SHOW seq_page_cost;      -- 1
SHOW random_page_cost;   -- 4

PostgreSQL doesn’t set seq_page_cost = 0; it sets it = 1.0 — meaning a seq scan still has a per-page cost, just a cheaper one. The 1.0 instead of 0 is precisely the acknowledgment that sequential reads are neither free nor seek-free; they’re just considerably cheaper under typical conditions. random_page_cost = 4.0 (not 40, even though the hardware gap reaches 100×) because the cost model assumes ~90% of random reads hit the cache — it models “random is ~40× slower, but 90% is cached”. On SSD, people often tune random_page_cost down to 1.1–2.0 because the seq/random gap narrows.

And this is the resolution to the story from the introduction: when a heap file is heavily fragmented, a seq scan that’s “sequential on paper” produces physical random I/O and runs far slower than the planner’s estimated cost. EXPLAIN ANALYZE shows the actual time diverging from the estimated cost — and the cause lives at the filesystem/disk layer, not the query-plan layer.

Finally, on SSD this whole seek discussion fades: there’s no mechanical head, no physical movement, so the seq/random difference is just a small overhead in IOPS and parallelism — no longer a few mechanical milliseconds per jump. Most of the “pain” of random I/O in this article is the story of a spinning disk.

Conclusion

The chain from disk to query plan can be reduced to one principle: each layer makes its own decision based on its own information. The disk works in blocks and “likes” sequential access. The kernel watches the offset pattern and guesses whether to read ahead. PostgreSQL issues reads in 8 KB pages (sometimes coalesced into larger reads) and relies on the OS’s read-ahead. And the query executor, at the top, picks Seq Scan or Index Scan based on its estimate of how many pages must be read and the cost of each kind of read.
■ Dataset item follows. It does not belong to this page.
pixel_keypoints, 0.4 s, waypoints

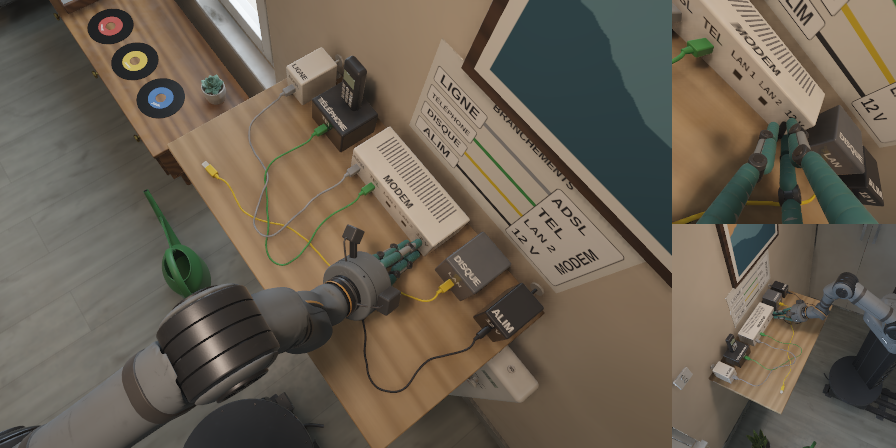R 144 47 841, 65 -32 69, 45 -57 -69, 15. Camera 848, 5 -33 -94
Keeping the layers separate is the key to reading a query plan correctly. Summarized by the question each layer answers:

Concept	Layer	Answers the question
Sequential scan	Query executor	What to read, by what method?
Multi-block read	Database I/O layer	How does the database issue reads?
Read-ahead	Kernel / OS	How does the OS guess ahead and fill the cache?
Sequential read	Storage / disk	In what pattern is the disk accessed?

The core takeaways:

The seq/random gap is born in HDD physics. A random read pays seek + rotational latency (~10 ms); a sequential read amortizes them once and then streams (~150 MB/s). That’s ~100×, and on SSD it nearly vanishes.
An offset in a file is not a location on the disk. Adjacent pages in a heap file are usually adjacent sectors — but only because the filesystem happened to lay them out contiguously; nothing guarantees it.
read() reads exactly the number of bytes you tell it to — while how much the disk is touched (cache + read-ahead) and the fact that the device works in whole blocks are three independent numbers.
A Seq Scan (access method) is usually realized as a sequential read (I/O pattern) — but the two concepts live at different layers and can diverge.
A seq scan reduces seeks but doesn’t eliminate them. Fragmentation, remapped sectors, and interleaved I/O all turn a “sequential” scan into seeks — which is why seq_page_cost = 1.0, not 0.

When optimizing, don’t mix the layers: a “slow” query might be because the planner picked the wrong access method, because the datafile is fragmented, or because the kernel’s read-ahead is misconfigured — each cause lives at a different layer, and knowing which one is half the way to fixing it.